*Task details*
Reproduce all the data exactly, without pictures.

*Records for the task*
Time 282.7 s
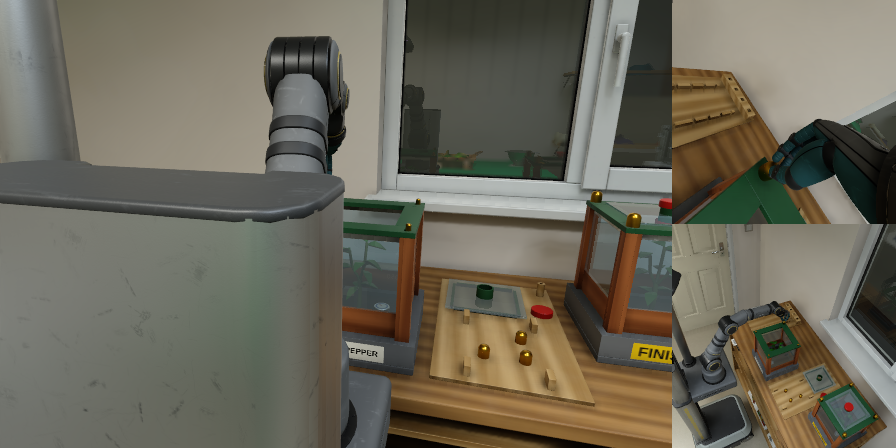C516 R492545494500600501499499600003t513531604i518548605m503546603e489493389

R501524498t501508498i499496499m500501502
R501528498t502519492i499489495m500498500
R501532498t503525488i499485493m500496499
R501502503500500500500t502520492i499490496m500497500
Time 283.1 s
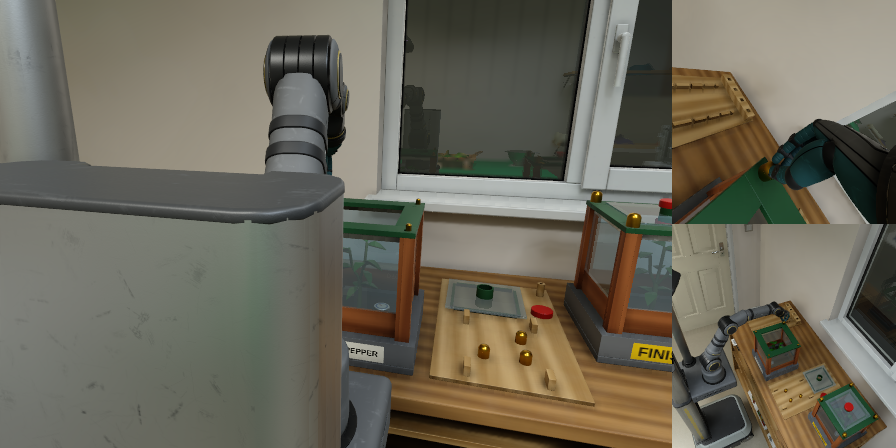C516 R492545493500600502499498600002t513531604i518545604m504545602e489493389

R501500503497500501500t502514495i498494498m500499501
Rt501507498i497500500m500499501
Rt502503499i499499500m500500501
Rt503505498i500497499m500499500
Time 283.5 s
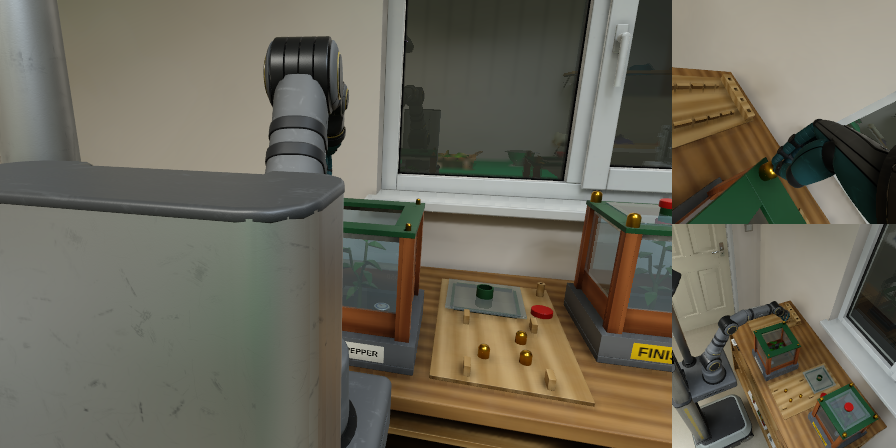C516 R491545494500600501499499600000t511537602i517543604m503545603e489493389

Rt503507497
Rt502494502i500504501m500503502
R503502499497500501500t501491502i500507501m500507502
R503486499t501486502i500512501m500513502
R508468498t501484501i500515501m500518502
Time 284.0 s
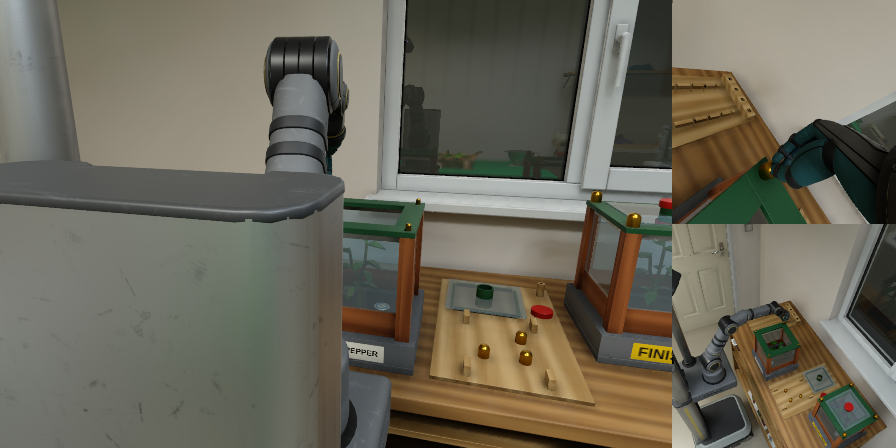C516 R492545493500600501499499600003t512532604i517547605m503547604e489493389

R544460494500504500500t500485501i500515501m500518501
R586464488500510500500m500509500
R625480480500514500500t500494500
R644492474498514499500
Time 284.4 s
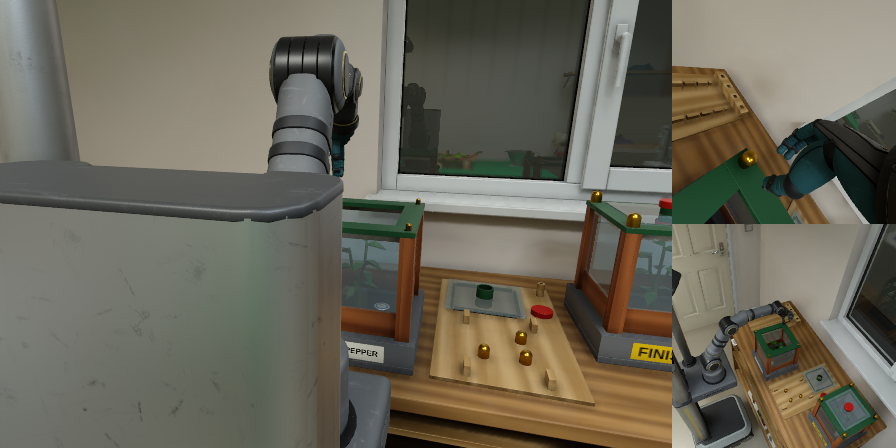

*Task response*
Time 282.7 s
C516 R492545494500600501499499600003t513531604i518548605m503546603e489493389

R501524498t501508498i499496499m500501502
R501528498t502519492i499489495m500498500
R501532498t503525488i499485493m500496499
R501502503500500500500t502520492i499490496m500497500
Time 283.1 s
C516 R492545493500600502499498600002t513531604i518545604m504545602e489493389

R501500503497500501500t502514495i498494498m500499501
Rt501507498i497500500m500499501
Rt502503499i499499500m500500501
Rt503505498i500497499m500499500
Time 283.5 s
C516 R491545494500600501499499600000t511537602i517543604m503545603e489493389

Rt503507497
Rt502494502i500504501m500503502
R503502499497500501500t501491502i500507501m500507502
R503486499t501486502i500512501m500513502
R508468498t501484501i500515501m500518502
Time 284.0 s
C516 R492545493500600501499499600003t512532604i517547605m503547604e489493389

R544460494500504500500t500485501i500515501m500518501
R586464488500510500500m500509500
R625480480500514500500t500494500
R644492474498514499500
Time 284.4 s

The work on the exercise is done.